The Mantle of Command
Page 33
Mackenzie King was not alarmed by that. What struck him was how graciously and yet firmly Roosevelt was handling his enlarged role. Where Churchill had recently become somehow smaller, in both spirit as well as power, the President had seemed to grow larger. The President explained how he had secretly sent Marshall and Hopkins to London “to urge the necessity for offensive action which would help to relieve pressure on the Russians by creating another front”—but that this certainly did not mean he was willing to give in to the “Russian request regarding guaranteeing of [postwar] frontiers. He said any consideration of this meant an ignoring of the Atlantic Charter. The main difficulty was that beginning with one concession would only lead to concessions regarding boundaries of other countries. The Russians,” Roosevelt said, “would keep pressing for all they were worth,” but as president of the United States he would not alter his stance—leading King to consider “it inadvisable” to contest the matter at the meeting, no matter how much Churchill was imploring him to do so, in pursuit of a British treaty with the Soviet Union.
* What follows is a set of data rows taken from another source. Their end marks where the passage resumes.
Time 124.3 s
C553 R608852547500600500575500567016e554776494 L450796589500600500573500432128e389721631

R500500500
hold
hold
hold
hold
The dispute was, as King noted, “a matter of rather delicate discussion at the moment between the United Kingdom and the United States.” Canada, he said, would stay right out of it.
The Chinese, Netherlands, and Australian and New Zealand representatives on the council “all seemed to approve cordially of the President’s action,” King noted—Roosevelt promising at the meeting to dispatch not only U.S. planes to give backbone to the British in defending Ceylon, but American crews and even troops.7
All in all, however, it seemed a veritable tragedy that, with so many hundreds of thousands of British troops and personnel in India and Burma, the British had so ignominiously surrendered the Allies’ overland route via Burma to China—and now looked like they were being pushed back across the Burmese border into India itself.
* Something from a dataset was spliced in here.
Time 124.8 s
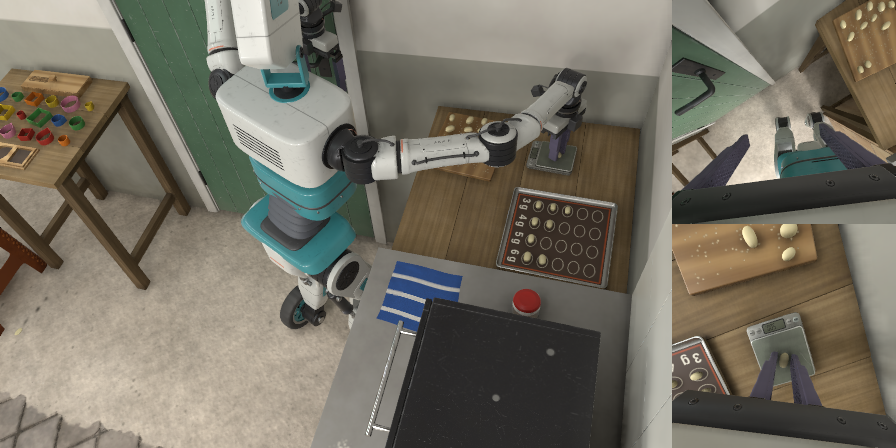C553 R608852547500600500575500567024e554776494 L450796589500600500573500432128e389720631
The meeting of the Pacific War Council ended at 5:30 P.M. Later that evening the President gave a small, intimate dinner for Mackenzie King, who was staying in what was called Queen Elizabeth’s Bedroom, or the Rose Room—beginning with cocktails in the President’s Oval Study, next to his bedroom, at 7:10 P.M.
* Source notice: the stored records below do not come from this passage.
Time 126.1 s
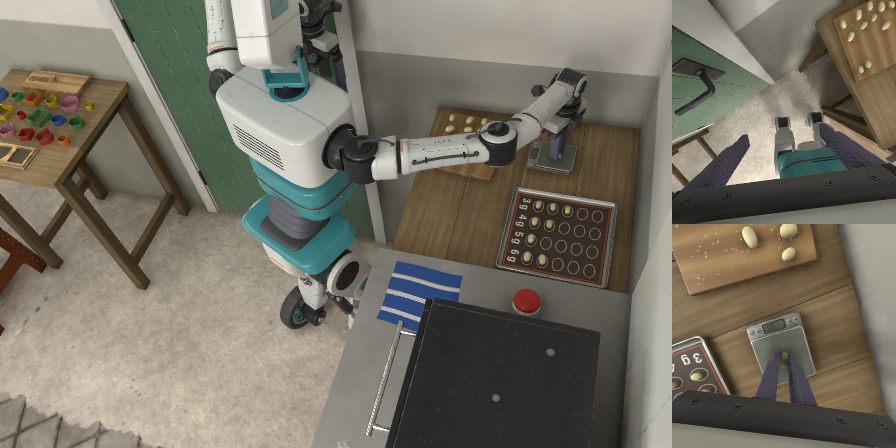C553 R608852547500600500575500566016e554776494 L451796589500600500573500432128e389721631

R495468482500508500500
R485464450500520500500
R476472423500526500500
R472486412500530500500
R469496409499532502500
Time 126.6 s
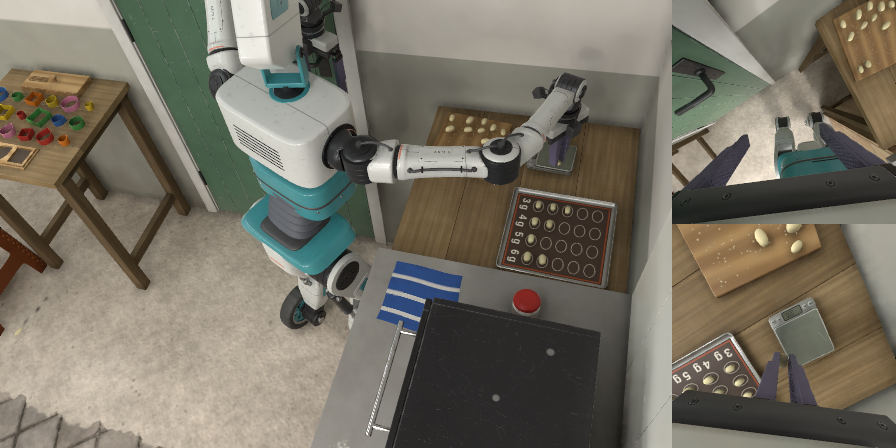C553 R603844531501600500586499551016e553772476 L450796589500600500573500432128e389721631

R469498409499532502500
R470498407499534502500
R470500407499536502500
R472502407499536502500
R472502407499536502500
“The President himself mixed up the cocktails before going down to the small dining room, and we had a very happy little dinner party during which time the President recounted some of the events in connection with Churchill’s visit and his stay in Florida” during his convalescence in January 19428—including the British prime minister’s embarrassment when telephoning Wendell Willkie, the 1940 Republican contender for the U.S. presidency, and getting, instead, President Roosevelt.9
Churchill, in other words, was admired as a great character, but not quite to be trusted. “We had a little talk with regard to some aspects of the war, but mostly a pleasant social evening during which the President and I talked a good deal across the table to each other and the younger people joined in with their observations,” King wrote in his diary that night. “I confess I felt how much it adds to one’s life to be surrounded by young people.”10
The President seemed relaxed—and sanguine. Over dinner he had amused his guests by saying, in the event of an air attack, he would use the underground tunnel to the Treasury Building vaults, where he hoped “they would arrange to have some card tables and poker chips” set up, “so they could appropriately pass the time while concealed there.” He had from the Army Air Forces the latest information on U.S. long-distance bombers—and expected that, over time, both the Japanese and the Germans would surely build similar ones that could reach the U.S. eastern and western coasts, and even bomb “the capital,” Washington. “The news had just come before dinner of the very successful attack of MacArthur’s men from Australia upon the Japs at the Philippines by bomber plane, taking a trip of 4,000 miles and return. Naturally every one was relieved and rejoiced at what had been done in that way,” King noted.11
After dinner, “the young people withdrew and the President and I went to his circular library”—the President’s upstairs Oval Study. There “the President seated himself in the corner of a large leather sofa to the left,” King recorded, “and told me to sit on the sofa beside him.”12
King at first declined, thinking it would be easier to converse facing his American counterpart, and took a chair instead. He quickly noticed, however, that this would cause the President “to be seated at a lower level,” which seemed wrong. Moving to the place on the sofa that the President indicated, King was once again drawn into Roosevelt’s affectionate orbit: his easy, intelligent charm and goodwill, despite his affliction—indeed the President’s disability, as they sat there, seemed almost the opposite, investing Roosevelt, who was six feet, two inches tall, with a strangely powerful aura, at once humble and magnetic.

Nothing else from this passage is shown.